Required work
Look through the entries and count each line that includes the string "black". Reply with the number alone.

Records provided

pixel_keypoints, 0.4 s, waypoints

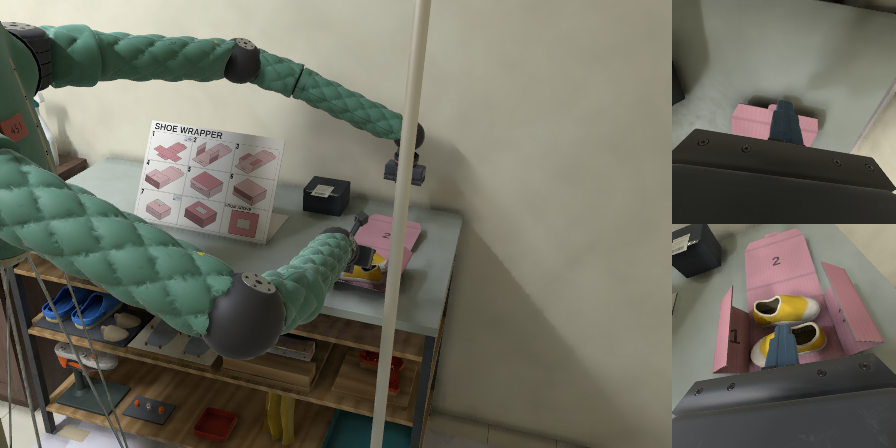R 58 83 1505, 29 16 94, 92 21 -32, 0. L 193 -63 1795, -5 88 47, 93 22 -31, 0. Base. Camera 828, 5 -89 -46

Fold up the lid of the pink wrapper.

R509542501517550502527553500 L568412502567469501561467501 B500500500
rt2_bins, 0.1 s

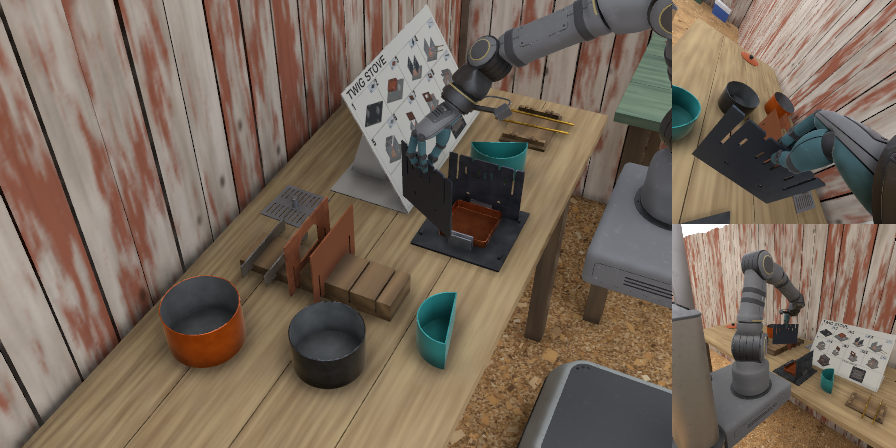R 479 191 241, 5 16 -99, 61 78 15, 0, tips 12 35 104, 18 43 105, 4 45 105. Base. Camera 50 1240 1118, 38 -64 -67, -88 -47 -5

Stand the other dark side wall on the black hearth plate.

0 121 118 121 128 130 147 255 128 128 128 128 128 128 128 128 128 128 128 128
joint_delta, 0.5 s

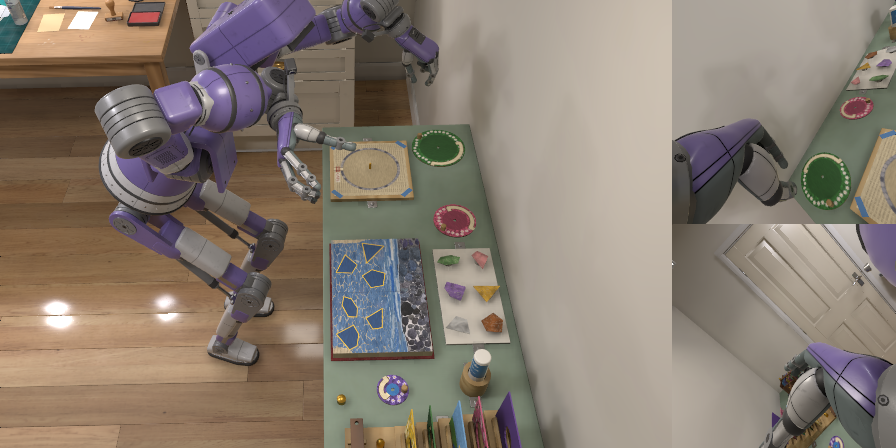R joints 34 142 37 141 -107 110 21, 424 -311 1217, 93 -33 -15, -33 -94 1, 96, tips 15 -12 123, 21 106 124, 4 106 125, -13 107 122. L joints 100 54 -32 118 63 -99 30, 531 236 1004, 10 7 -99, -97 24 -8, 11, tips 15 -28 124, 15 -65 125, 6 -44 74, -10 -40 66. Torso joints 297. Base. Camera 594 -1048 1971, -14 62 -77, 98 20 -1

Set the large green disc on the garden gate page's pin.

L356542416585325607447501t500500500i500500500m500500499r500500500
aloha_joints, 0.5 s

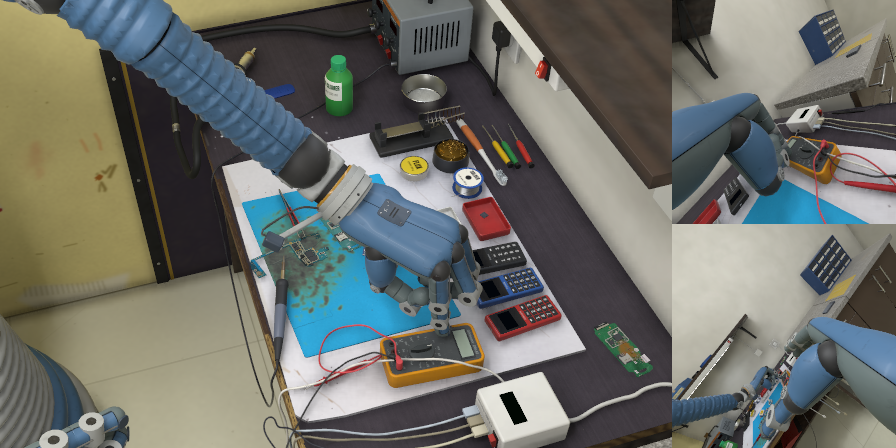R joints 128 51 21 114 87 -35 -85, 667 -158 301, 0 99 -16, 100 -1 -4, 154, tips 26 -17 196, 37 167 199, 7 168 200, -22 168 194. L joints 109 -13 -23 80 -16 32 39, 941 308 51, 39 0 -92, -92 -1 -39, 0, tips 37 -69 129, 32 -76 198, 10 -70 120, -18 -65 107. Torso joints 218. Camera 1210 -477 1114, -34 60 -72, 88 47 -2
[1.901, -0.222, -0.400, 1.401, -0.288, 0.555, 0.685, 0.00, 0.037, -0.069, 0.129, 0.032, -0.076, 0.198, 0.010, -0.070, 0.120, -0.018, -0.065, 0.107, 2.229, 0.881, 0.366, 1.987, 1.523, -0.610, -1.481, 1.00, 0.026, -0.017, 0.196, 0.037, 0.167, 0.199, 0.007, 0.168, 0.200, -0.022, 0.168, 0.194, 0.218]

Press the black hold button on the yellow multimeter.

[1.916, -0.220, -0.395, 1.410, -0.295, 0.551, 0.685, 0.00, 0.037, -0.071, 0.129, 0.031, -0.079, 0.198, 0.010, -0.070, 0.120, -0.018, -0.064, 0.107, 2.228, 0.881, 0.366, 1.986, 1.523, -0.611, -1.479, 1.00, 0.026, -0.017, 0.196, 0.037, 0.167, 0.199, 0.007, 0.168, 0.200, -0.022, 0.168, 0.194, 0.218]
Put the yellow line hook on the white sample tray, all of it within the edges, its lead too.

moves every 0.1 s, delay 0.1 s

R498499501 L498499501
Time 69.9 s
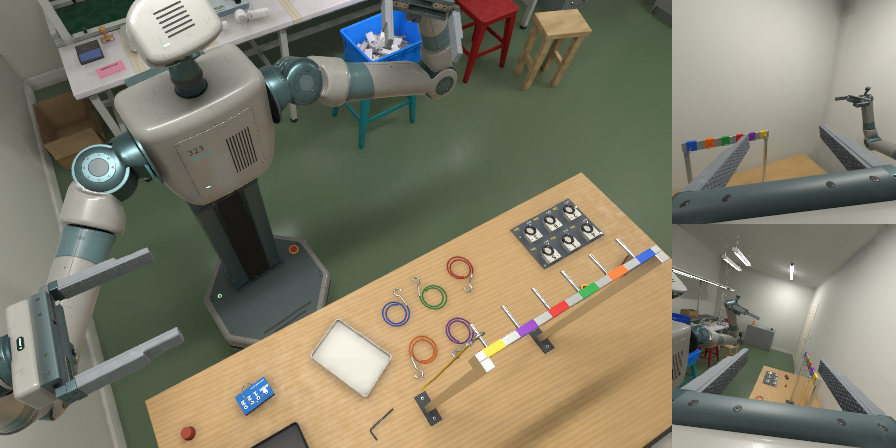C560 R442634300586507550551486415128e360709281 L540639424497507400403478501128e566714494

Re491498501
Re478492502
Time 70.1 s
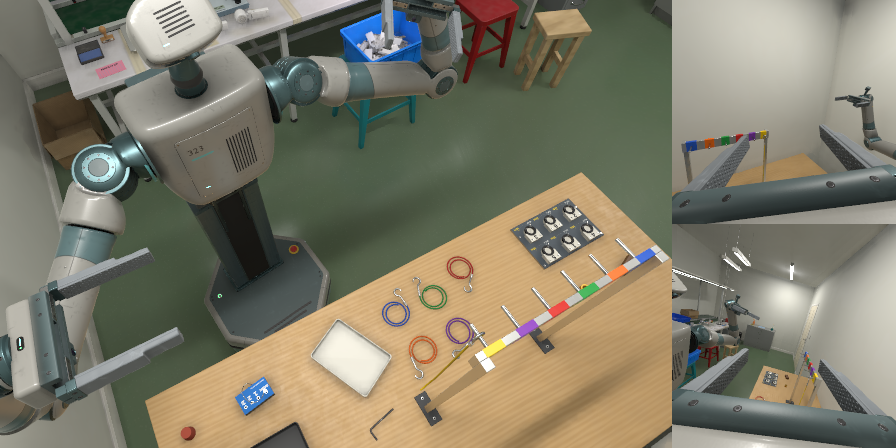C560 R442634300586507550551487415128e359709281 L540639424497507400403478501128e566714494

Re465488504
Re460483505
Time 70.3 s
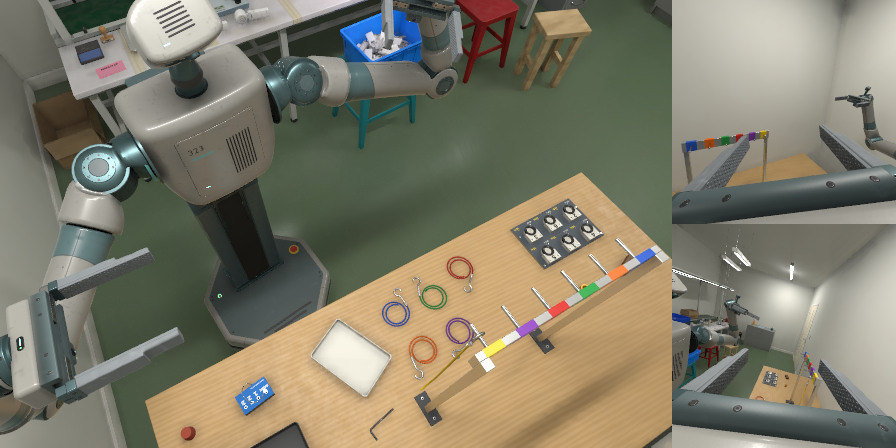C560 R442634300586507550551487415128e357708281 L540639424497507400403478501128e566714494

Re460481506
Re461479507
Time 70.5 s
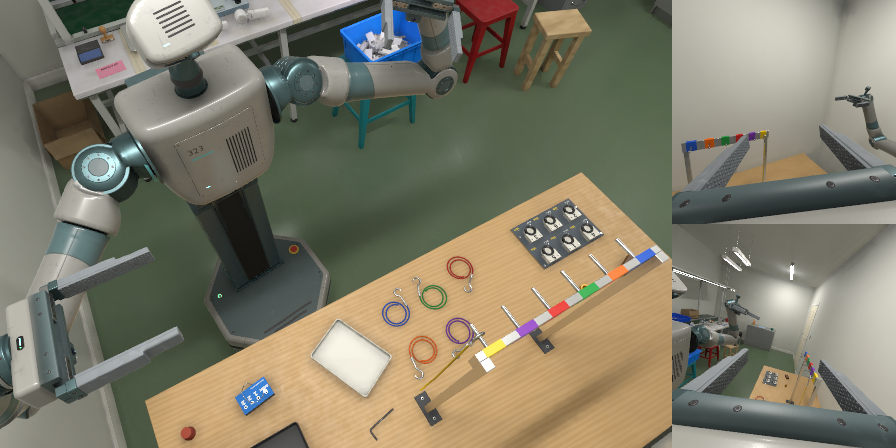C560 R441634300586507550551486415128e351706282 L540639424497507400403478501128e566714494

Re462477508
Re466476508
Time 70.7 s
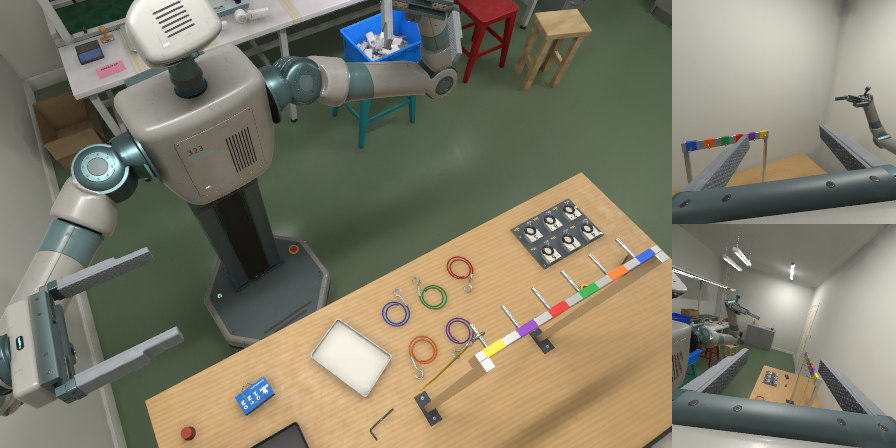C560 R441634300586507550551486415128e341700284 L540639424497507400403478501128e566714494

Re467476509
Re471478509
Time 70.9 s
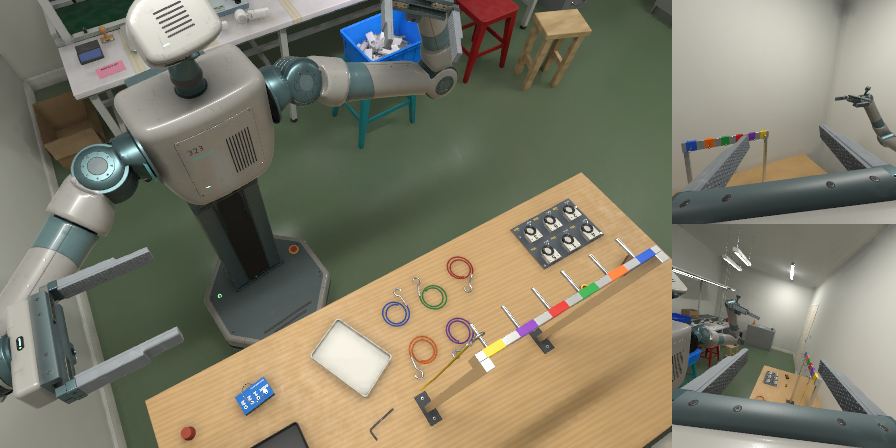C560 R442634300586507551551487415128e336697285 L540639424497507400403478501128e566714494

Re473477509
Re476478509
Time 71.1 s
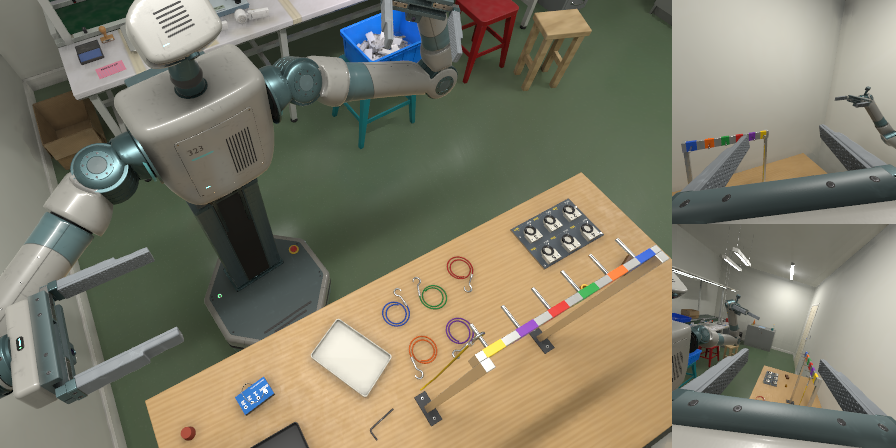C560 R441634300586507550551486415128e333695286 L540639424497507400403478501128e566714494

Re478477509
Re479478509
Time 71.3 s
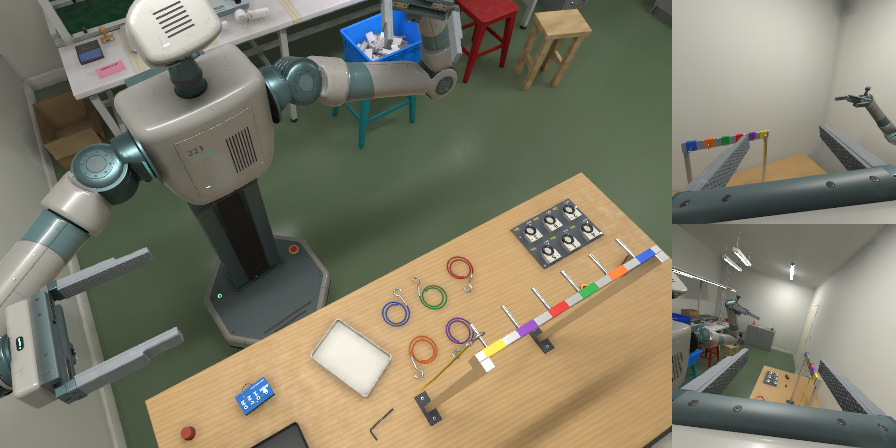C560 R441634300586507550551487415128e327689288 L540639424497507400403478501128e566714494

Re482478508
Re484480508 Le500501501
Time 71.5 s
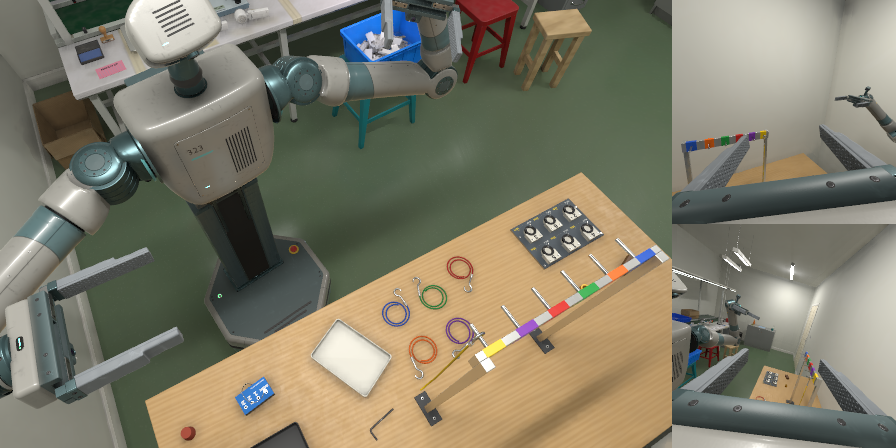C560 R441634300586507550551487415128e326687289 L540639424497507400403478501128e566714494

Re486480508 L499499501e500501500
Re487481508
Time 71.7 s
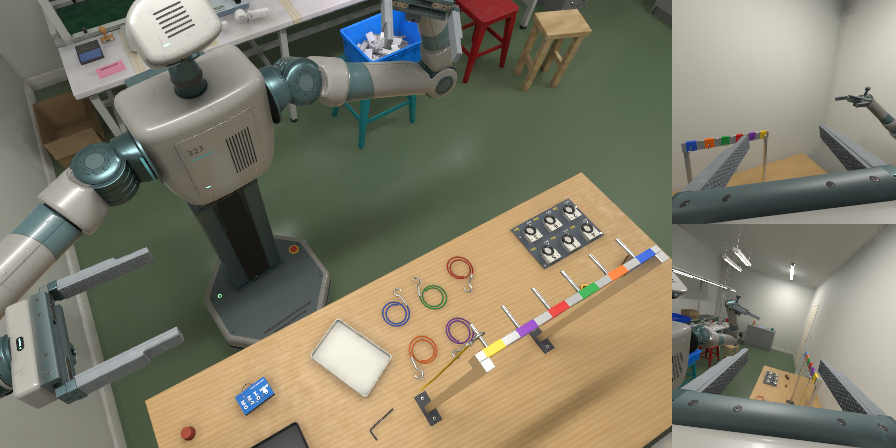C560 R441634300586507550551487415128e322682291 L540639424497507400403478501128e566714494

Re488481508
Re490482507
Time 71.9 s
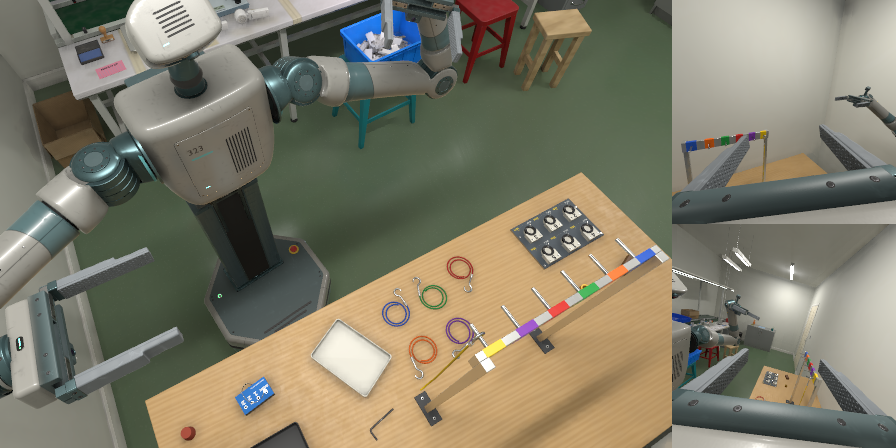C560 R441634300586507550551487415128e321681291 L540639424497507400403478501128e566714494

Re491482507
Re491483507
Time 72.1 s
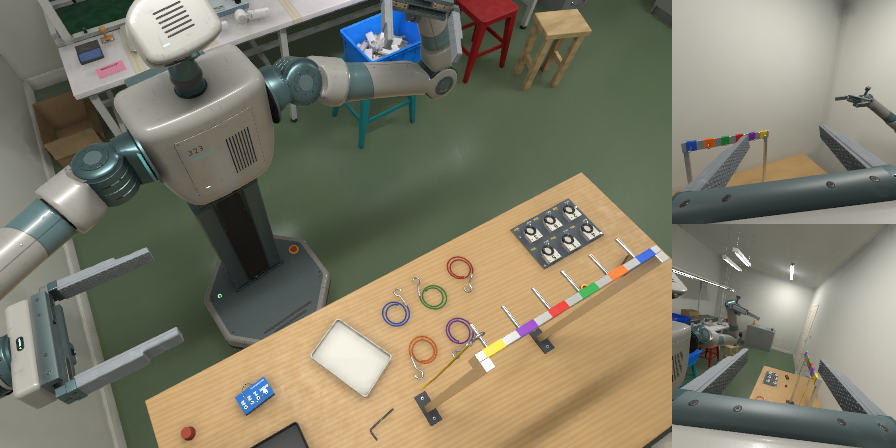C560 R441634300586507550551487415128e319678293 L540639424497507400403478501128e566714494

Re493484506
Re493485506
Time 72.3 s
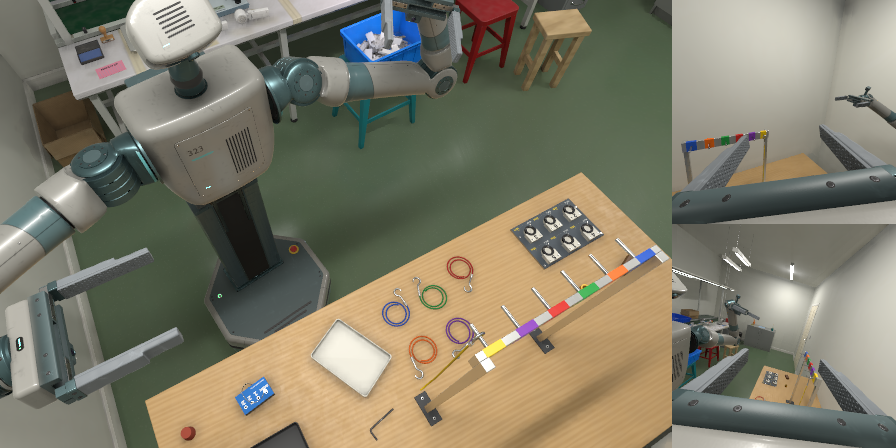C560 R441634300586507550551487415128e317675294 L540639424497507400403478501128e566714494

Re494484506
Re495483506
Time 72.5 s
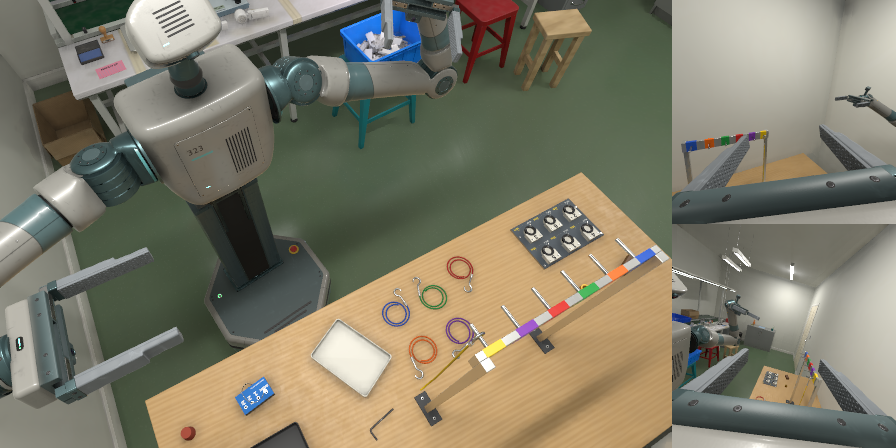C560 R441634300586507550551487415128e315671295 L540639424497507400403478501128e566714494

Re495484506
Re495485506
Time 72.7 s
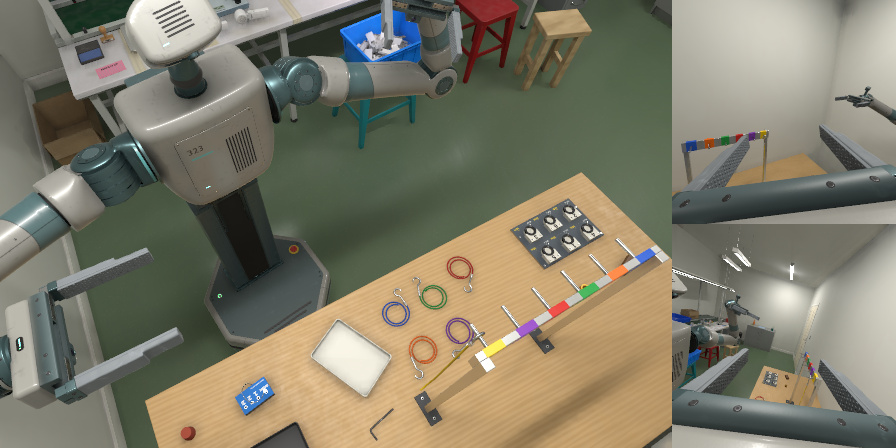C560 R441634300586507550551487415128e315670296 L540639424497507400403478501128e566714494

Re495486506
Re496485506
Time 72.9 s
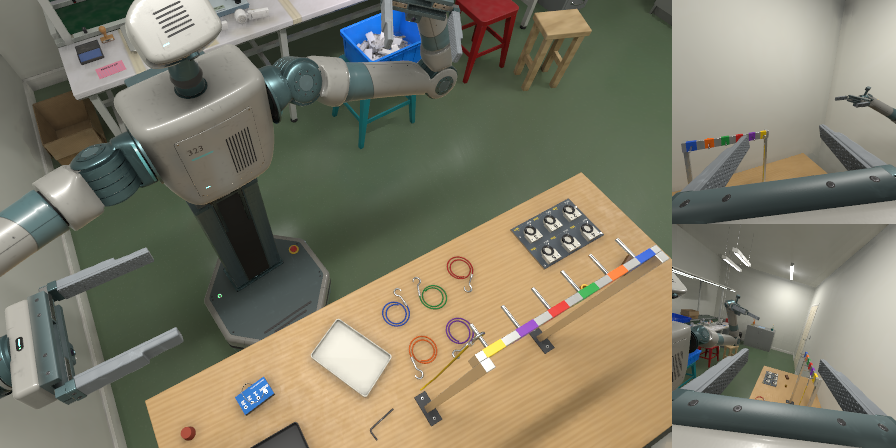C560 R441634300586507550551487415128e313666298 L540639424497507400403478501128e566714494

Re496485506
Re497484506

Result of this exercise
2